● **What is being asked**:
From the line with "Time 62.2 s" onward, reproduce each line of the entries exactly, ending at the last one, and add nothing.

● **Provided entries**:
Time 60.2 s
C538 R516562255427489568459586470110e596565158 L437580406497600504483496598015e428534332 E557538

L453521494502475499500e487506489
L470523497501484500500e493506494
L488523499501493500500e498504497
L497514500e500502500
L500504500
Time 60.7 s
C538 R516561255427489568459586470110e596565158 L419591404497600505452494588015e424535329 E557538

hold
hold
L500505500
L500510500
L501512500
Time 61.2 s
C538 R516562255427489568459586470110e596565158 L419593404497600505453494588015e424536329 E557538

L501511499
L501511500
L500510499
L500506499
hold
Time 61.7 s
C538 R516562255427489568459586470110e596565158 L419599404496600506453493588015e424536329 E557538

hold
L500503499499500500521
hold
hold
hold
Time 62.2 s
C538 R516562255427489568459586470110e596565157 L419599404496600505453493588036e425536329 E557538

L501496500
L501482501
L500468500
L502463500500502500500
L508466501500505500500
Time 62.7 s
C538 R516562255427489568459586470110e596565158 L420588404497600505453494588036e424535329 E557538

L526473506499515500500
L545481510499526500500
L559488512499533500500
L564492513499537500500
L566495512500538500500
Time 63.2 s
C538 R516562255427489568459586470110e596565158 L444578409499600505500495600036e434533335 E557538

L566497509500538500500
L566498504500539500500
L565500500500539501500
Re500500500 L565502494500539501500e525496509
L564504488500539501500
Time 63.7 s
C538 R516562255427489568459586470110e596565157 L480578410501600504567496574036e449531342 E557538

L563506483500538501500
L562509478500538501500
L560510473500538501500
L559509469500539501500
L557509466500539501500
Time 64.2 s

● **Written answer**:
Time 62.2 s
C538 R516562255427489568459586470110e596565157 L419599404496600505453493588036e425536329 E557538

L501496500
L501482501
L500468500
L502463500500502500500
L508466501500505500500
Time 62.7 s
C538 R516562255427489568459586470110e596565158 L420588404497600505453494588036e424535329 E557538

L526473506499515500500
L545481510499526500500
L559488512499533500500
L564492513499537500500
L566495512500538500500
Time 63.2 s
C538 R516562255427489568459586470110e596565158 L444578409499600505500495600036e434533335 E557538

L566497509500538500500
L566498504500539500500
L565500500500539501500
Re500500500 L565502494500539501500e525496509
L564504488500539501500
Time 63.7 s
C538 R516562255427489568459586470110e596565157 L480578410501600504567496574036e449531342 E557538

L563506483500538501500
L562509478500538501500
L560510473500538501500
L559509469500539501500
L557509466500539501500
Time 64.2 s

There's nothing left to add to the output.